The management of haemorrhage or risk of haemorrhage in anticoagulated patients increasingly involves those providing services for haemophilia. This is particularly so in the use of prothrombin complex concentrates where experience of the use of these products exists almost entirely within haemophilia centres. As the majority of bleeding anticoagulated patients present to hospitals that do not have haemophila centres, and where there is little experience in the use of PCCs, there is clearly a need for practical guidelines to guide use of these products. Clinicians must be made aware of the potential benefits and risks of using concentrated coagulation factors prepared from large plasma pools.

A key aspects of the safe use of PCCs is the careful selection of the clinical indications for their use. Only those patients with or at risk from life-threatening haemorrhage should be treated. And where a licensed product is available, this should be used in preference to those that are not.

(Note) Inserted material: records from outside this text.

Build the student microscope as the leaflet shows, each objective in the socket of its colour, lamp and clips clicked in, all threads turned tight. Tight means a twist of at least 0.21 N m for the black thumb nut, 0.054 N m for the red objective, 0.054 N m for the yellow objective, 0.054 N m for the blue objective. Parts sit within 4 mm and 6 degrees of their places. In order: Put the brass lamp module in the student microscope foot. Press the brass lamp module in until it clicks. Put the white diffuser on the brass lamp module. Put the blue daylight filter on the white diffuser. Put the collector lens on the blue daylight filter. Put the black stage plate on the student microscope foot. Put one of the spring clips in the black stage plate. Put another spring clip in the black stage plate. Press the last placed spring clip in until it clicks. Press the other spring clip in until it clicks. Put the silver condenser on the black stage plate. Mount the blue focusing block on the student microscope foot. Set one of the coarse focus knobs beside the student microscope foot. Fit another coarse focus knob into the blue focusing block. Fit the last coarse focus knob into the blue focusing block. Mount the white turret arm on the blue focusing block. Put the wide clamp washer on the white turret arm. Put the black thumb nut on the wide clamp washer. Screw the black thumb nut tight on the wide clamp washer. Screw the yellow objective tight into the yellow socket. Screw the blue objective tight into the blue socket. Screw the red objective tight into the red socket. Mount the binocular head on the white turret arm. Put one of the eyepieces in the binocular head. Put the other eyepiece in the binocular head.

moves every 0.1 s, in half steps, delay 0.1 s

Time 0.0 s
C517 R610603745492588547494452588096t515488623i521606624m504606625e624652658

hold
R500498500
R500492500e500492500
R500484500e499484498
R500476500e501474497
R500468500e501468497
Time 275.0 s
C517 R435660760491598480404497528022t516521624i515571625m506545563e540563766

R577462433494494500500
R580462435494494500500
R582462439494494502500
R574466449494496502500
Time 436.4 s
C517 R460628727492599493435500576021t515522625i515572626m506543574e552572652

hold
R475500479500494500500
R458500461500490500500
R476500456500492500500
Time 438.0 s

Data are lacking on the comparative efficacy of products containing factors II, VII, IX (FIX) and X against those lacking factor VII. There is evidence to show that factor VII levels may be extremely low in patients with high INRs, suggesting that overanticoagulated patients may benefit more from PCCs containing all four vitamin K-dependent factors.

The optimal dose of PCC required to reverse anticoagulation is not fully established but does depend on the degree of the coagulation defect. The experience of this group suggests that doses between 25 IU FIX/kg and 50 IU FIX/kg are effective.

We present a practical protocol for the use of PCC in reversal of coumarin-induced anticoagulation.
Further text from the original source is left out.